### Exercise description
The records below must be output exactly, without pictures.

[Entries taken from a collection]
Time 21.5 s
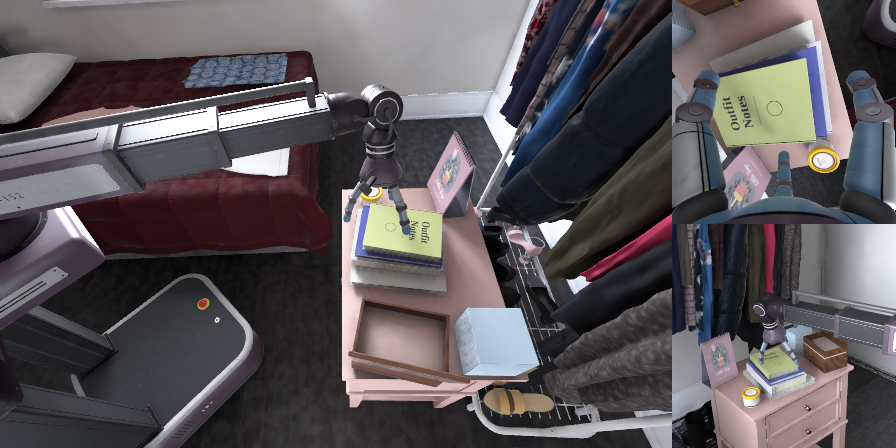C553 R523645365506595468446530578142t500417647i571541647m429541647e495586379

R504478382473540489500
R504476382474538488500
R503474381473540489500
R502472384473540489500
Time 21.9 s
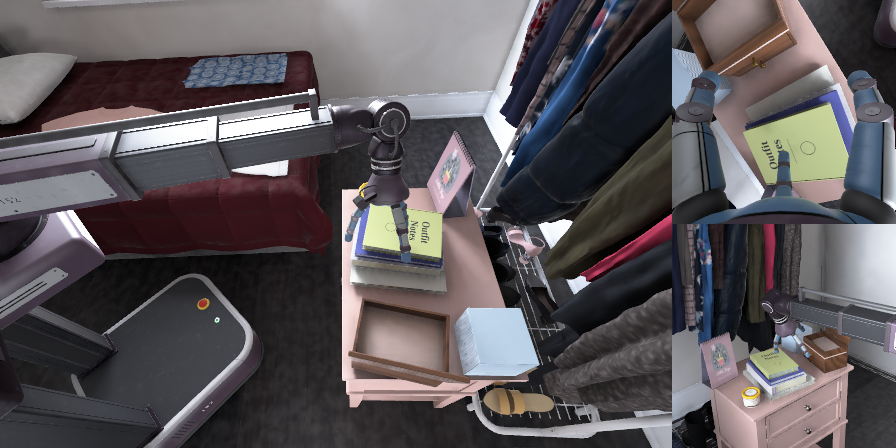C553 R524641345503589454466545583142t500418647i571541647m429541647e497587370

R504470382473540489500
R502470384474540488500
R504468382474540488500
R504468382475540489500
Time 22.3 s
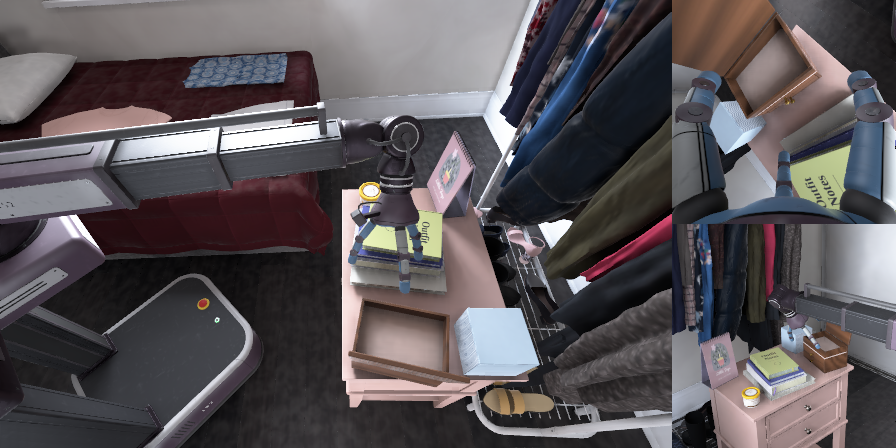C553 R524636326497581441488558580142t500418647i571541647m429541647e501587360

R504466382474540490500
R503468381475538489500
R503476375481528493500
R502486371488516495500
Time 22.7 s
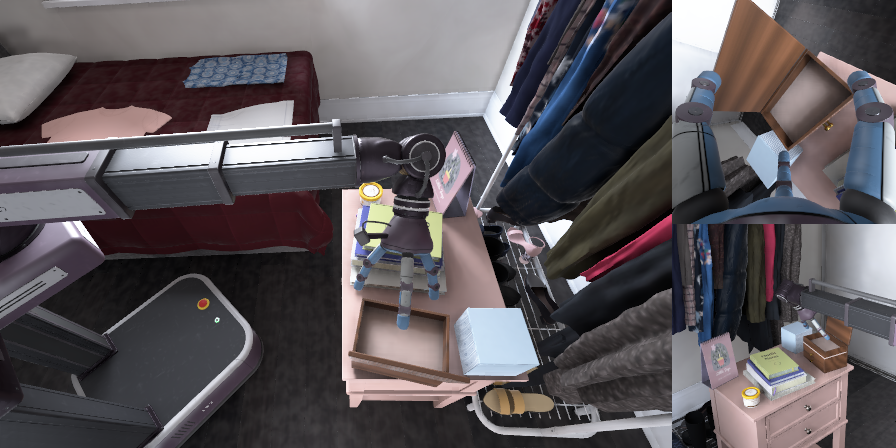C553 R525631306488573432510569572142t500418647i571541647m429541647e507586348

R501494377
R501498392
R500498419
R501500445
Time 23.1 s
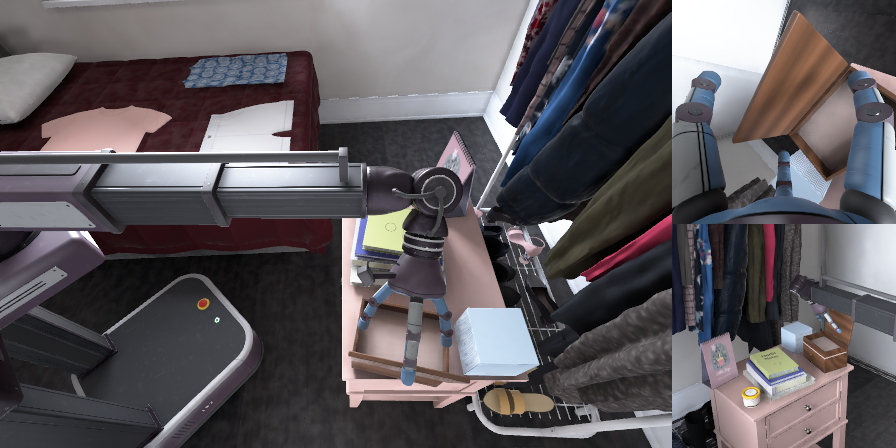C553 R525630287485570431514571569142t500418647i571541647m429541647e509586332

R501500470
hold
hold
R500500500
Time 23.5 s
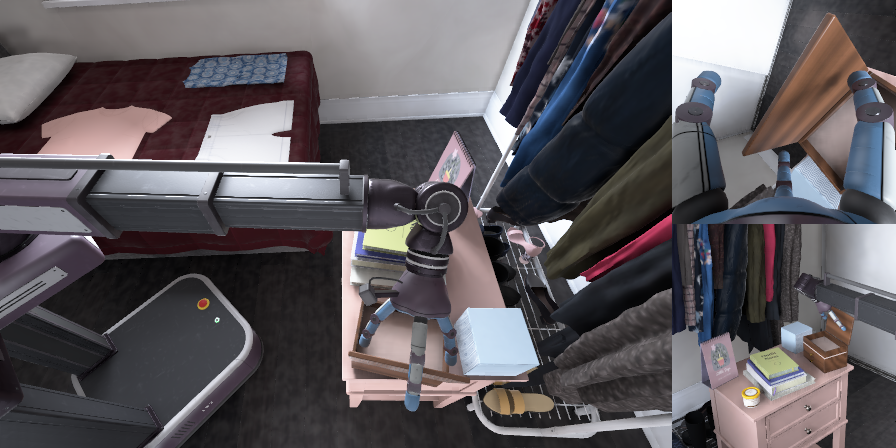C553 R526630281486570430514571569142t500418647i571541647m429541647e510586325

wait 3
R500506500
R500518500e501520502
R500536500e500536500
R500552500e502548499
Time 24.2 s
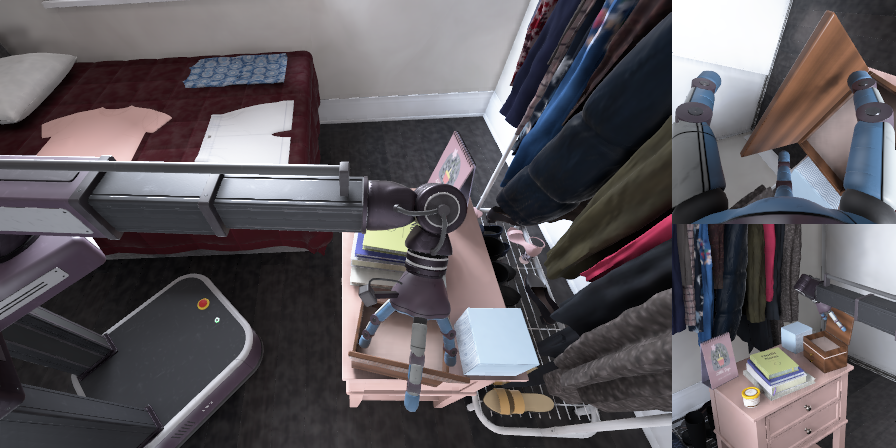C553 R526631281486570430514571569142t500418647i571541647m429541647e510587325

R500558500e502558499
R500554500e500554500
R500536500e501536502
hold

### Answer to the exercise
Time 21.5 s
C553 R523645365506595468446530578142t500417647i571541647m429541647e495586379

R504478382473540489500
R504476382474538488500
R503474381473540489500
R502472384473540489500
Time 21.9 s
C553 R524641345503589454466545583142t500418647i571541647m429541647e497587370

R504470382473540489500
R502470384474540488500
R504468382474540488500
R504468382475540489500
Time 22.3 s
C553 R524636326497581441488558580142t500418647i571541647m429541647e501587360

R504466382474540490500
R503468381475538489500
R503476375481528493500
R502486371488516495500
Time 22.7 s
C553 R525631306488573432510569572142t500418647i571541647m429541647e507586348

R501494377
R501498392
R500498419
R501500445
Time 23.1 s
C553 R525630287485570431514571569142t500418647i571541647m429541647e509586332

R501500470
hold
hold
R500500500
Time 23.5 s
C553 R526630281486570430514571569142t500418647i571541647m429541647e510586325

wait 3
R500506500
R500518500e501520502
R500536500e500536500
R500552500e502548499
Time 24.2 s
C553 R526631281486570430514571569142t500418647i571541647m429541647e510587325

R500558500e502558499
R500554500e500554500
R500536500e501536502
hold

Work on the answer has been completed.